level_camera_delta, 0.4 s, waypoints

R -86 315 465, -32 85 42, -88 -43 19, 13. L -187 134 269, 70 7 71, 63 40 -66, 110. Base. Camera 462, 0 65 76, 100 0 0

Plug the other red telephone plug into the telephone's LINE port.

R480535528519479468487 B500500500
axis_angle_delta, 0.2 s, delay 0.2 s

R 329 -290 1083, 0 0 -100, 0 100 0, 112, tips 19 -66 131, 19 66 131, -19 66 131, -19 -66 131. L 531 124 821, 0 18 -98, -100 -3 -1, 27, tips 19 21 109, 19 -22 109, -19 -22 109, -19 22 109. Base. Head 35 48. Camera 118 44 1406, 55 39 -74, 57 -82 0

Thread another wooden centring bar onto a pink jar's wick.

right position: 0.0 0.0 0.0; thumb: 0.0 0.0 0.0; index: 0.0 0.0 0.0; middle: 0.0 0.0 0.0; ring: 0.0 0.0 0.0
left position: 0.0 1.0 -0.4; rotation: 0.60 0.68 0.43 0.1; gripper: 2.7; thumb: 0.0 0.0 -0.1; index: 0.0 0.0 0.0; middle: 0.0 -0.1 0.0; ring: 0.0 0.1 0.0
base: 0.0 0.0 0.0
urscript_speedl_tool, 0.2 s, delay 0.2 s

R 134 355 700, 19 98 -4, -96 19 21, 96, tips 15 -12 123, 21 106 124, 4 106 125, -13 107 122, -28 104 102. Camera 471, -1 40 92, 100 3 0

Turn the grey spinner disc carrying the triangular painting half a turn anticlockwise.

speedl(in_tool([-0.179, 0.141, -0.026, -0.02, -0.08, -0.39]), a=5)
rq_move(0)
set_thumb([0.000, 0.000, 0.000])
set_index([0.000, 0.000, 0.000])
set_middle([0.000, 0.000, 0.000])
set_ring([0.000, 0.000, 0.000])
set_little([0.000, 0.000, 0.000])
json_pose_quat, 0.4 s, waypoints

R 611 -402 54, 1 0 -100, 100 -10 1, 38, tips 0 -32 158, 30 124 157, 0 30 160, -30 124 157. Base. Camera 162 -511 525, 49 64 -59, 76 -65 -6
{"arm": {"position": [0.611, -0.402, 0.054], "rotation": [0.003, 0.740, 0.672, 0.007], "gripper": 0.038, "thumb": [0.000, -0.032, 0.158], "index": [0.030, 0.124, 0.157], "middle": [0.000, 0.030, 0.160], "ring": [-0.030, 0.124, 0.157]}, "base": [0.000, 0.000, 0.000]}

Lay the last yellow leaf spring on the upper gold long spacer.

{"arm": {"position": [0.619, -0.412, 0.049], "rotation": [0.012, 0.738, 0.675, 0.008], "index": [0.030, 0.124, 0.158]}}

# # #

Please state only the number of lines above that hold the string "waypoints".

2